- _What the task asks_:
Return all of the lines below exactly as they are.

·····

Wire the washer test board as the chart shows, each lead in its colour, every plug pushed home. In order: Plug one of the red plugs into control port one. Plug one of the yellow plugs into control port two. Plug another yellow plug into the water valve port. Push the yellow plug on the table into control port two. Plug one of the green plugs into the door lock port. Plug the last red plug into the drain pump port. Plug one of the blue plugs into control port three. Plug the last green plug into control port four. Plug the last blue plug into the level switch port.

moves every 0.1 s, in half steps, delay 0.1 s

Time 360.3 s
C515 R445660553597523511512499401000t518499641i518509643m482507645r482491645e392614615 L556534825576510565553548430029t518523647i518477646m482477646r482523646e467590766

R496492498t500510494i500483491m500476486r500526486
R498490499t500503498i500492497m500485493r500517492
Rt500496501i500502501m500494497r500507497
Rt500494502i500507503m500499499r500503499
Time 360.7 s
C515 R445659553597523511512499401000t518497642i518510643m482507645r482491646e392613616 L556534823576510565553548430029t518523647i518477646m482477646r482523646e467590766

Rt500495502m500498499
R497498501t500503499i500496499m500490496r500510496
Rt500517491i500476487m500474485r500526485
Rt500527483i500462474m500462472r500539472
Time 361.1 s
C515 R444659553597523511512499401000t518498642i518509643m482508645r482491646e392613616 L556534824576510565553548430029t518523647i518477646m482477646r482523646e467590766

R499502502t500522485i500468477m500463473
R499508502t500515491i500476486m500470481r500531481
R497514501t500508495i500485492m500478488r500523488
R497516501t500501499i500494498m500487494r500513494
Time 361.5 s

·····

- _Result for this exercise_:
Wire the washer test board as the chart shows, each lead in its colour, every plug pushed home. In order: Plug one of the red plugs into control port one. Plug one of the yellow plugs into control port two. Plug another yellow plug into the water valve port. Push the yellow plug on the table into control port two. Plug one of the green plugs into the door lock port. Plug the last red plug into the drain pump port. Plug one of the blue plugs into control port three. Plug the last green plug into control port four. Plug the last blue plug into the level switch port.

moves every 0.1 s, in half steps, delay 0.1 s

Time 360.3 s
C515 R445660553597523511512499401000t518499641i518509643m482507645r482491645e392614615 L556534825576510565553548430029t518523647i518477646m482477646r482523646e467590766

R496492498t500510494i500483491m500476486r500526486
R498490499t500503498i500492497m500485493r500517492
Rt500496501i500502501m500494497r500507497
Rt500494502i500507503m500499499r500503499
Time 360.7 s
C515 R445659553597523511512499401000t518497642i518510643m482507645r482491646e392613616 L556534823576510565553548430029t518523647i518477646m482477646r482523646e467590766

Rt500495502m500498499
R497498501t500503499i500496499m500490496r500510496
Rt500517491i500476487m500474485r500526485
Rt500527483i500462474m500462472r500539472
Time 361.1 s
C515 R444659553597523511512499401000t518498642i518509643m482508645r482491646e392613616 L556534824576510565553548430029t518523647i518477646m482477646r482523646e467590766

R499502502t500522485i500468477m500463473
R499508502t500515491i500476486m500470481r500531481
R497514501t500508495i500485492m500478488r500523488
R497516501t500501499i500494498m500487494r500513494
Time 361.5 s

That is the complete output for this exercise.